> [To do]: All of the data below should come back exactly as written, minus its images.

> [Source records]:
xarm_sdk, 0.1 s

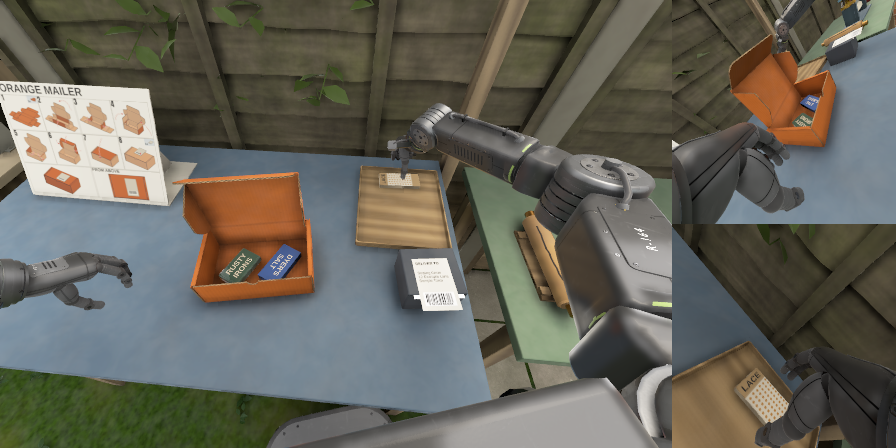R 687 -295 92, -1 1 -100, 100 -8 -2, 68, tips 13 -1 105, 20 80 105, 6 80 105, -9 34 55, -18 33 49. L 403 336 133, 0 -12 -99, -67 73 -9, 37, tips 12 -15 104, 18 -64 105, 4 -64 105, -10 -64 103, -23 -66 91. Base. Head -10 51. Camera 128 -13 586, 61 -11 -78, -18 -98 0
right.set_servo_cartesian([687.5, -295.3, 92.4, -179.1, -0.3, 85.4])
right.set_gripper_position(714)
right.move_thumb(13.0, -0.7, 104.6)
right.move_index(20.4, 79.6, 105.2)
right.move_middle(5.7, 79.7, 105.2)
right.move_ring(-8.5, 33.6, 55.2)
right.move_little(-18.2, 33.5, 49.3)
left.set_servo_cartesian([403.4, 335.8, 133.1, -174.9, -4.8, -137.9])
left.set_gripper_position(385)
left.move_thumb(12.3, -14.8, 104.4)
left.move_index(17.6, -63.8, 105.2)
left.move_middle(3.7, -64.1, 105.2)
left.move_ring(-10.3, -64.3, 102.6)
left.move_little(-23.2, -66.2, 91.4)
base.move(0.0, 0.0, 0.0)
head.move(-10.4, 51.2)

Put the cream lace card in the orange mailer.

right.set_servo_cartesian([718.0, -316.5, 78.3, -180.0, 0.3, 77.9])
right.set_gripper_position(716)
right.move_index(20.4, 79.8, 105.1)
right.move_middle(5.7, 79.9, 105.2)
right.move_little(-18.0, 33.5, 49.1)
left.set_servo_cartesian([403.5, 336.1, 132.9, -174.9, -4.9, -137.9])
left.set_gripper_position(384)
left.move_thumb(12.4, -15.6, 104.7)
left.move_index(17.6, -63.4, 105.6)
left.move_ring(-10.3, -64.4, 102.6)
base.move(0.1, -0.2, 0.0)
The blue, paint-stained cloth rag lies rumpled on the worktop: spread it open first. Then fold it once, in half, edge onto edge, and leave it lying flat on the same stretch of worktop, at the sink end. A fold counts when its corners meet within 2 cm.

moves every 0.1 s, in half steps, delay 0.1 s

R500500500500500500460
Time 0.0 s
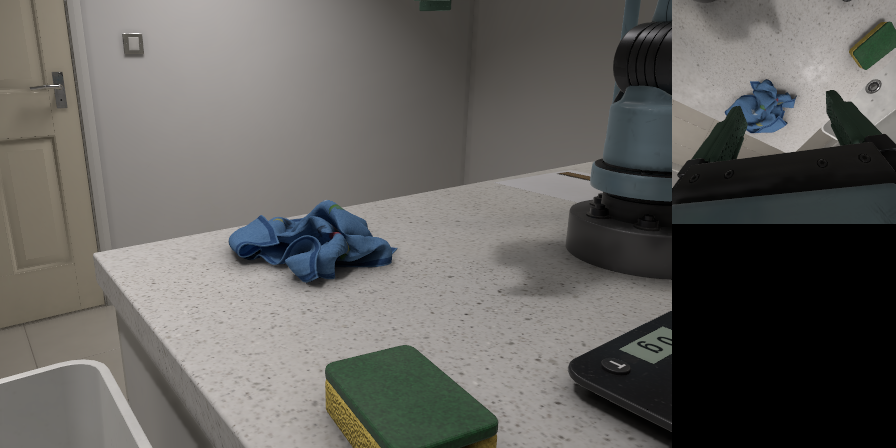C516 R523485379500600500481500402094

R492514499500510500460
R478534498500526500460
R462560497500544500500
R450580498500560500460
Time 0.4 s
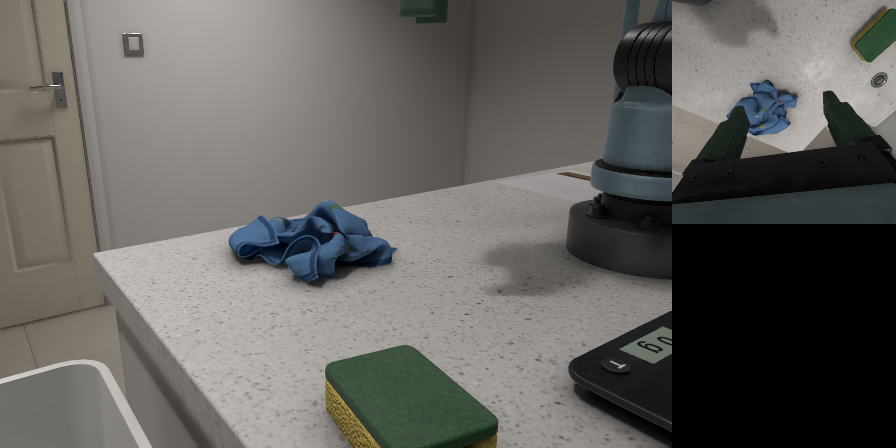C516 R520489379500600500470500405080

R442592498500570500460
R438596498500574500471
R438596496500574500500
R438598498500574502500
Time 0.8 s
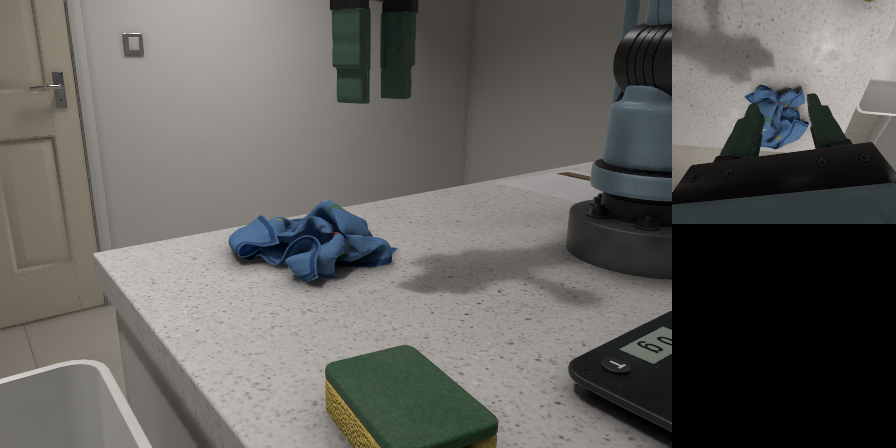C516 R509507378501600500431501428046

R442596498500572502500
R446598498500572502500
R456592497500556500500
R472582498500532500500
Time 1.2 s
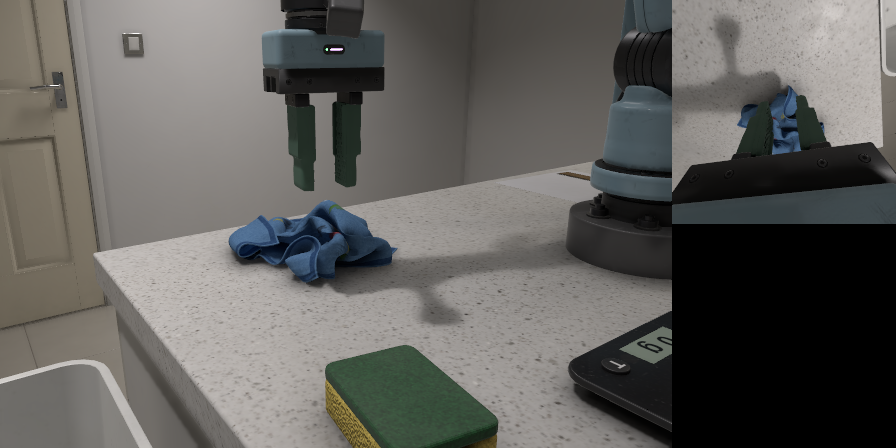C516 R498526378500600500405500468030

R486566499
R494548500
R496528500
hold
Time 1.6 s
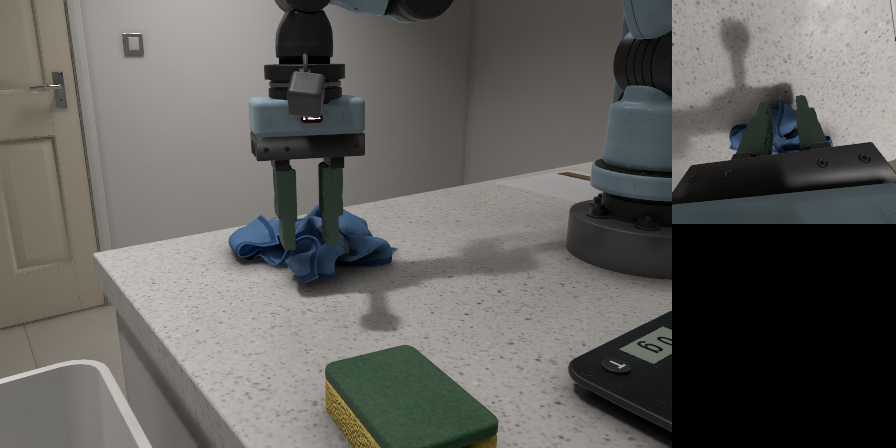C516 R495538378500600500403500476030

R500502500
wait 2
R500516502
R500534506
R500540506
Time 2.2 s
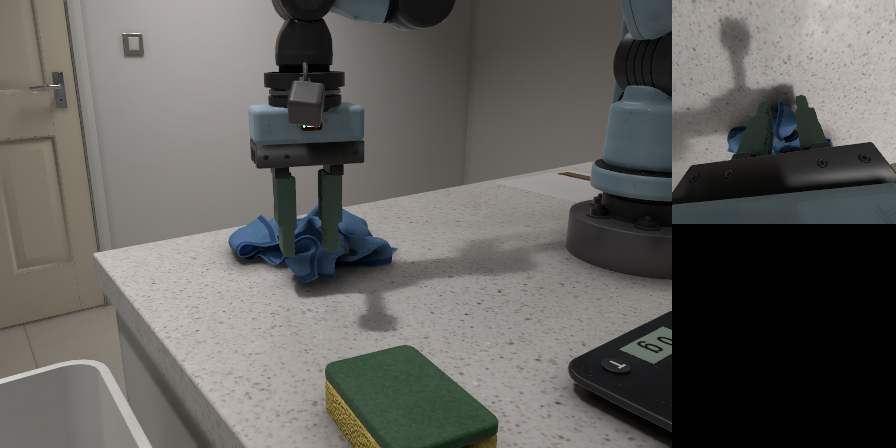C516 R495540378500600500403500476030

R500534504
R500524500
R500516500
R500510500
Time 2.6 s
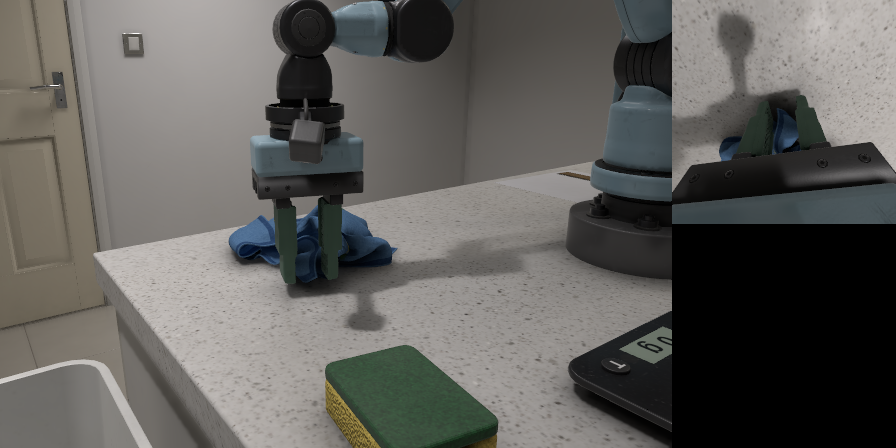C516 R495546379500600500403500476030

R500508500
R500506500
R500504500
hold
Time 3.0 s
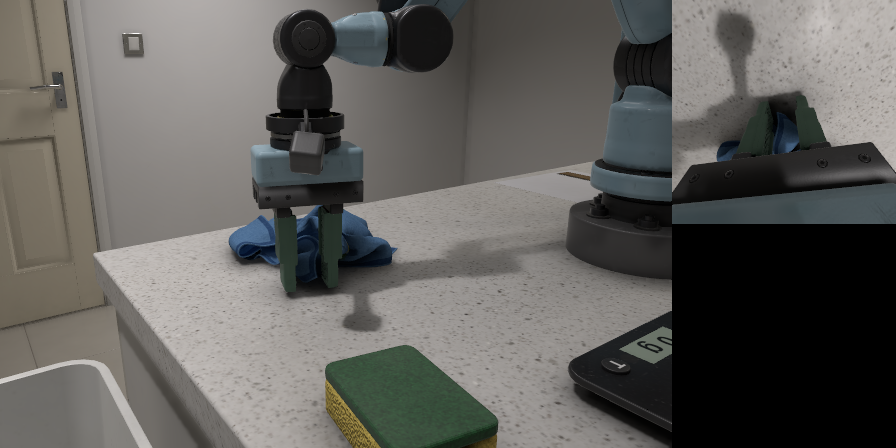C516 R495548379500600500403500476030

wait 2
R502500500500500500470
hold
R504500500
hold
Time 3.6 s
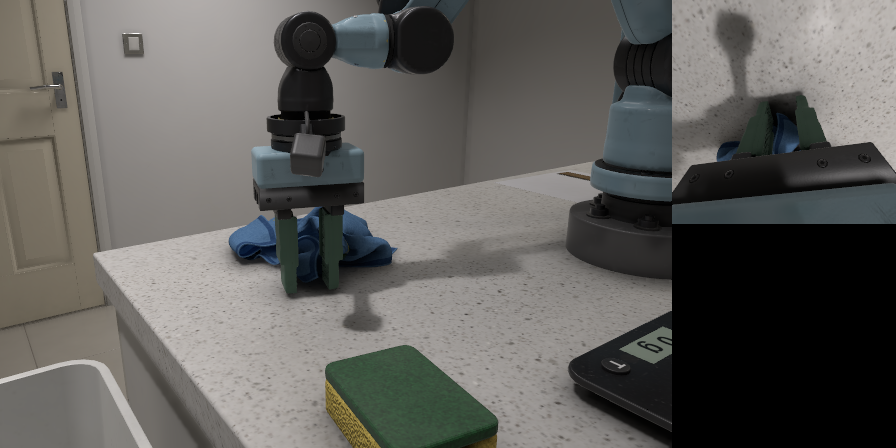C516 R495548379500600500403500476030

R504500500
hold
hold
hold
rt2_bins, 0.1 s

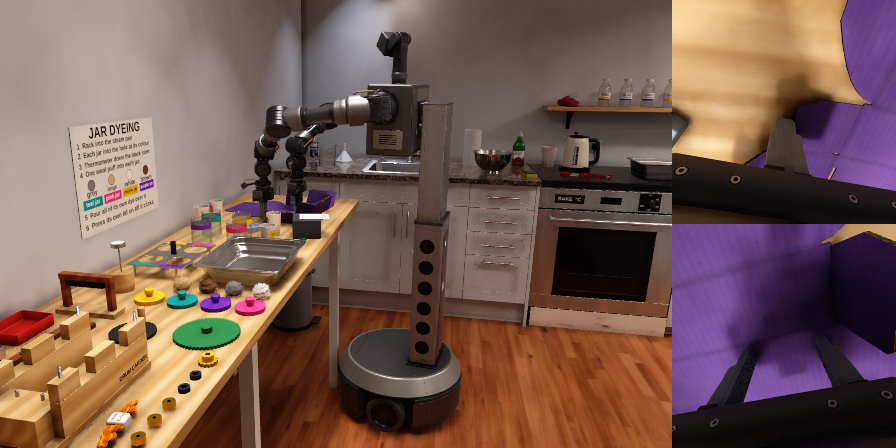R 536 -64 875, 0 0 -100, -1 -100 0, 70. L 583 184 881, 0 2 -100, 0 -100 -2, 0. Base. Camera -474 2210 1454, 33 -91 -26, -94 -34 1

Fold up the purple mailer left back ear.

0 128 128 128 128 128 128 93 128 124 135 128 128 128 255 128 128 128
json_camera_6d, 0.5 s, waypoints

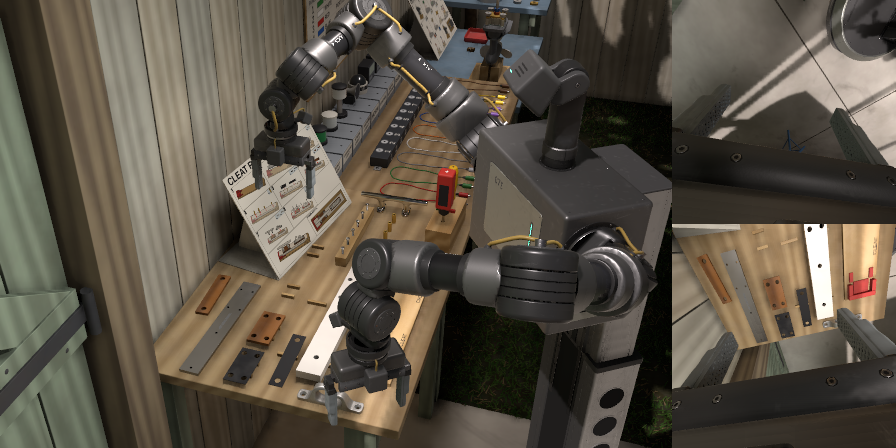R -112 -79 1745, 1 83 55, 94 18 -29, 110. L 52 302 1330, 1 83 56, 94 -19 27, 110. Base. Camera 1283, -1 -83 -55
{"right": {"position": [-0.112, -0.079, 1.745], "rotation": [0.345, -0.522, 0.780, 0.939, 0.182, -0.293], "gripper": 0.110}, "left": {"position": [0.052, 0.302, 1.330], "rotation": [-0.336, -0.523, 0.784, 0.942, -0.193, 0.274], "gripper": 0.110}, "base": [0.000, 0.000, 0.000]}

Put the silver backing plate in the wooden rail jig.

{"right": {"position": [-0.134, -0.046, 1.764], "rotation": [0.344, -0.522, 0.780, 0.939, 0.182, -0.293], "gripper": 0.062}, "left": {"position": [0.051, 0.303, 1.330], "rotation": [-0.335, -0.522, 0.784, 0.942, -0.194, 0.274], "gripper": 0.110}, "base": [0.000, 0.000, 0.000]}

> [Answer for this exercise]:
xarm_sdk, 0.1 s

R 687 -295 92, -1 1 -100, 100 -8 -2, 68, tips 13 -1 105, 20 80 105, 6 80 105, -9 34 55, -18 33 49. L 403 336 133, 0 -12 -99, -67 73 -9, 37, tips 12 -15 104, 18 -64 105, 4 -64 105, -10 -64 103, -23 -66 91. Base. Head -10 51. Camera 128 -13 586, 61 -11 -78, -18 -98 0
right.set_servo_cartesian([687.5, -295.3, 92.4, -179.1, -0.3, 85.4])
right.set_gripper_position(714)
right.move_thumb(13.0, -0.7, 104.6)
right.move_index(20.4, 79.6, 105.2)
right.move_middle(5.7, 79.7, 105.2)
right.move_ring(-8.5, 33.6, 55.2)
right.move_little(-18.2, 33.5, 49.3)
left.set_servo_cartesian([403.4, 335.8, 133.1, -174.9, -4.8, -137.9])
left.set_gripper_position(385)
left.move_thumb(12.3, -14.8, 104.4)
left.move_index(17.6, -63.8, 105.2)
left.move_middle(3.7, -64.1, 105.2)
left.move_ring(-10.3, -64.3, 102.6)
left.move_little(-23.2, -66.2, 91.4)
base.move(0.0, 0.0, 0.0)
head.move(-10.4, 51.2)

Put the cream lace card in the orange mailer.

right.set_servo_cartesian([718.0, -316.5, 78.3, -180.0, 0.3, 77.9])
right.set_gripper_position(716)
right.move_index(20.4, 79.8, 105.1)
right.move_middle(5.7, 79.9, 105.2)
right.move_little(-18.0, 33.5, 49.1)
left.set_servo_cartesian([403.5, 336.1, 132.9, -174.9, -4.9, -137.9])
left.set_gripper_position(384)
left.move_thumb(12.4, -15.6, 104.7)
left.move_index(17.6, -63.4, 105.6)
left.move_ring(-10.3, -64.4, 102.6)
base.move(0.1, -0.2, 0.0)
The blue, paint-stained cloth rag lies rumpled on the worktop: spread it open first. Then fold it once, in half, edge onto edge, and leave it lying flat on the same stretch of worktop, at the sink end. A fold counts when its corners meet within 2 cm.

moves every 0.1 s, in half steps, delay 0.1 s

R500500500500500500460
Time 0.0 s
C516 R523485379500600500481500402094

R492514499500510500460
R478534498500526500460
R462560497500544500500
R450580498500560500460
Time 0.4 s
C516 R520489379500600500470500405080

R442592498500570500460
R438596498500574500471
R438596496500574500500
R438598498500574502500
Time 0.8 s
C516 R509507378501600500431501428046

R442596498500572502500
R446598498500572502500
R456592497500556500500
R472582498500532500500
Time 1.2 s
C516 R498526378500600500405500468030

R486566499
R494548500
R496528500
hold
Time 1.6 s
C516 R495538378500600500403500476030

R500502500
wait 2
R500516502
R500534506
R500540506
Time 2.2 s
C516 R495540378500600500403500476030

R500534504
R500524500
R500516500
R500510500
Time 2.6 s
C516 R495546379500600500403500476030

R500508500
R500506500
R500504500
hold
Time 3.0 s
C516 R495548379500600500403500476030

wait 2
R502500500500500500470
hold
R504500500
hold
Time 3.6 s
C516 R495548379500600500403500476030

R504500500
hold
hold
hold
rt2_bins, 0.1 s

R 536 -64 875, 0 0 -100, -1 -100 0, 70. L 583 184 881, 0 2 -100, 0 -100 -2, 0. Base. Camera -474 2210 1454, 33 -91 -26, -94 -34 1

Fold up the purple mailer left back ear.

0 128 128 128 128 128 128 93 128 124 135 128 128 128 255 128 128 128
json_camera_6d, 0.5 s, waypoints

R -112 -79 1745, 1 83 55, 94 18 -29, 110. L 52 302 1330, 1 83 56, 94 -19 27, 110. Base. Camera 1283, -1 -83 -55
{"right": {"position": [-0.112, -0.079, 1.745], "rotation": [0.345, -0.522, 0.780, 0.939, 0.182, -0.293], "gripper": 0.110}, "left": {"position": [0.052, 0.302, 1.330], "rotation": [-0.336, -0.523, 0.784, 0.942, -0.193, 0.274], "gripper": 0.110}, "base": [0.000, 0.000, 0.000]}

Put the silver backing plate in the wooden rail jig.

{"right": {"position": [-0.134, -0.046, 1.764], "rotation": [0.344, -0.522, 0.780, 0.939, 0.182, -0.293], "gripper": 0.062}, "left": {"position": [0.051, 0.303, 1.330], "rotation": [-0.335, -0.522, 0.784, 0.942, -0.194, 0.274], "gripper": 0.110}, "base": [0.000, 0.000, 0.000]}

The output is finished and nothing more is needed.